Я слушала эту передачу (прилож. 12) дважды. Первый раз ночью почти ничего нельзя было разобрать. Второй раз днем — верней, октябрьскими сумерками, в машине. Танин голос был слышен очень ясно, чисто. У меня на ветровое стекло падали первые в этом году снежинки, потом снег пошел хлопьями. Когда первый снег, надо загадать желание. Господи, сколько на свете примет! Как хочется хоть чем-то облегчить душу. Я вышла из машины, собрала горсть снега с капота, положила в рот. Холодно. Почему это в детстве снег был сладкий? Мне кажется, никогда в предыдущие наши разлуки я не считала так дни.

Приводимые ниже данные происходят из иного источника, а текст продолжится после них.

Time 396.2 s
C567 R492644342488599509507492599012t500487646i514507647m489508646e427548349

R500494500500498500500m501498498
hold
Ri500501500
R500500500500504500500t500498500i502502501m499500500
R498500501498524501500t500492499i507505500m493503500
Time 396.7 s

Кончилась осень. Снова пошел снег. Стаял. В доме было очень холодно. Еще не топили, а ветер выдувал тепло. В большой комнате было 12° по Цельсию, а там, где я спала, бывало и меньше. Я уже не шила, не штопала, не мыла окна и двери. Сидела, накрутив на себя все теплое, иногда даже и одеяло, и ждала. Чего? Сердце болело то ли от спазмов, то ли от тоски, то ли от холода. Утро 21 октября такое темное, что не поймешь, рассвело уже или нет, — опять идет мокрый снег. Вставать в такую холодину очень не хотелось. Вдруг звонок. Натянула халат, открыла. Один из самых хамских наших охранников. Они, между прочим, различаются между собой по степени хамства. «Вам велено в управление МВД явиться к 11 часам дня». — «Я к 11-тине успею, сейчас уже 10». — «Ничего не знаю, этаж 2, комната 212 (или другая, сейчас забыла), к Гусевой Евгении Павловне, и чтоб обязательно к 11-ти».

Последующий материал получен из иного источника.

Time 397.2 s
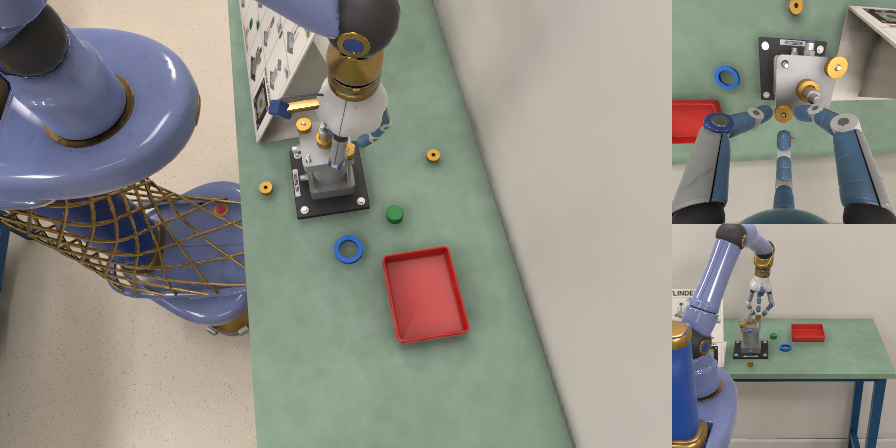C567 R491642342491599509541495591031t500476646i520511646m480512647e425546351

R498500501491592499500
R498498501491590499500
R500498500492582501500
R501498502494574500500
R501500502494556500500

— «Сказала, не успею», — и я закрыла дверь. Так у меня получилось, что я не могла быстро собраться и хоть специально не волынила, но только в одиннадцать смогла выйти из дома. На машине лежит мокрый снег — надо счистить. Не работает обогреватель заднего стекла, вообще я еще к зимнему времени не приспособилась. Наконец, выехала и около 12-ти приехала. Там везде стоянки запрещены, разрешено только для служебных машин, но я поставила свою. Я была зла и на свои ноги, и на свое сердце за то, что они болят; и на мокрый снег, и на этот пронзительный ветер; и на этот город, про который мне так и хотелось крикнуть: «В гробу я тебя видала, в белых тапочках». И на этот вызов.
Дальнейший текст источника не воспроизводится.